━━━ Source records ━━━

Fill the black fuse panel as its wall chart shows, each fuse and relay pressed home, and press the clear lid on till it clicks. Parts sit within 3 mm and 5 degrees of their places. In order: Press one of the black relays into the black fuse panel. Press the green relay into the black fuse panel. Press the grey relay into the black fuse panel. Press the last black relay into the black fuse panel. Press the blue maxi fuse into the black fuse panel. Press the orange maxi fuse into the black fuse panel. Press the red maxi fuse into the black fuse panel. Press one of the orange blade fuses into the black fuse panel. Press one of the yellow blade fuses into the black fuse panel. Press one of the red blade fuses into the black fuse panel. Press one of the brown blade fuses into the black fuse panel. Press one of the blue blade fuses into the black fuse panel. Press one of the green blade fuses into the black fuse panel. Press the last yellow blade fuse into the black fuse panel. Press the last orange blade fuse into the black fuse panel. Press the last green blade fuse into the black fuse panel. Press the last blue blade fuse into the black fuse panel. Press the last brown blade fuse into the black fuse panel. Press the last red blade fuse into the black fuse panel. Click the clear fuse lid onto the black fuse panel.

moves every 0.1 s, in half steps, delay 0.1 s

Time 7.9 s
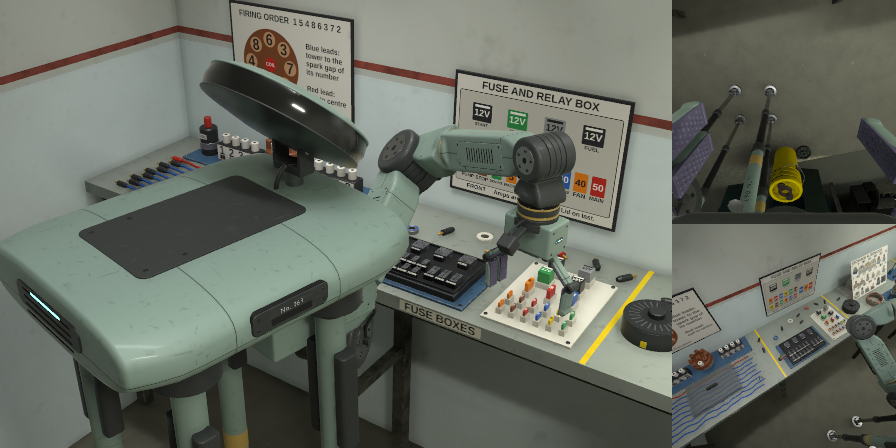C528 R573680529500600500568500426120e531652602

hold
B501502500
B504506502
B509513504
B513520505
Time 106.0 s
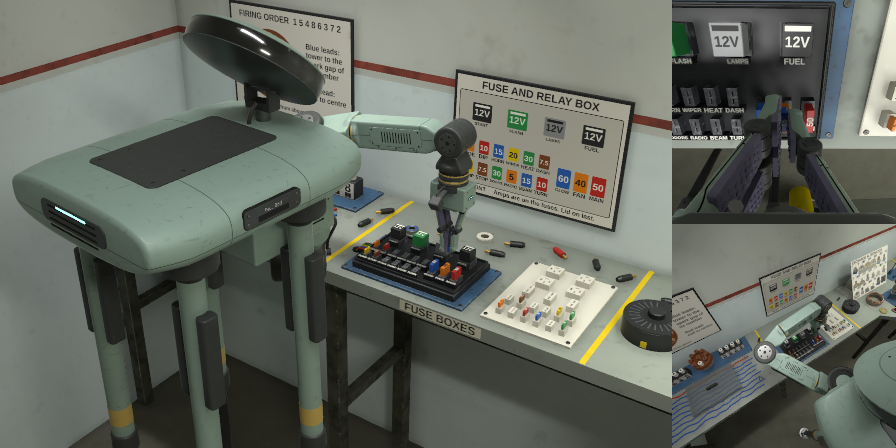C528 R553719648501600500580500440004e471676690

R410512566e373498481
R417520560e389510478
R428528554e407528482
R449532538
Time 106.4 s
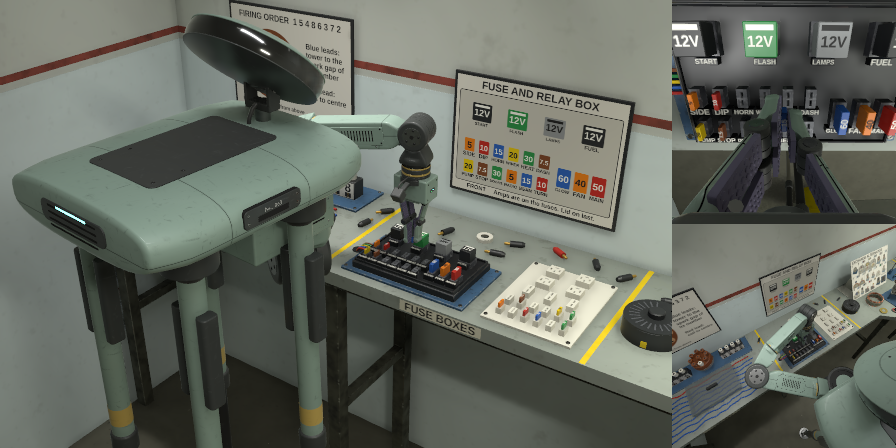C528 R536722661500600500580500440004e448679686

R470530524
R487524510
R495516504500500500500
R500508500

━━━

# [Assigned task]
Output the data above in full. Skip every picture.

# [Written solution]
Fill the black fuse panel as its wall chart shows, each fuse and relay pressed home, and press the clear lid on till it clicks. Parts sit within 3 mm and 5 degrees of their places. In order: Press one of the black relays into the black fuse panel. Press the green relay into the black fuse panel. Press the grey relay into the black fuse panel. Press the last black relay into the black fuse panel. Press the blue maxi fuse into the black fuse panel. Press the orange maxi fuse into the black fuse panel. Press the red maxi fuse into the black fuse panel. Press one of the orange blade fuses into the black fuse panel. Press one of the yellow blade fuses into the black fuse panel. Press one of the red blade fuses into the black fuse panel. Press one of the brown blade fuses into the black fuse panel. Press one of the blue blade fuses into the black fuse panel. Press one of the green blade fuses into the black fuse panel. Press the last yellow blade fuse into the black fuse panel. Press the last orange blade fuse into the black fuse panel. Press the last green blade fuse into the black fuse panel. Press the last blue blade fuse into the black fuse panel. Press the last brown blade fuse into the black fuse panel. Press the last red blade fuse into the black fuse panel. Click the clear fuse lid onto the black fuse panel.

moves every 0.1 s, in half steps, delay 0.1 s

Time 7.9 s
C528 R573680529500600500568500426120e531652602

hold
B501502500
B504506502
B509513504
B513520505
Time 106.0 s
C528 R553719648501600500580500440004e471676690

R410512566e373498481
R417520560e389510478
R428528554e407528482
R449532538
Time 106.4 s
C528 R536722661500600500580500440004e448679686

R470530524
R487524510
R495516504500500500500
R500508500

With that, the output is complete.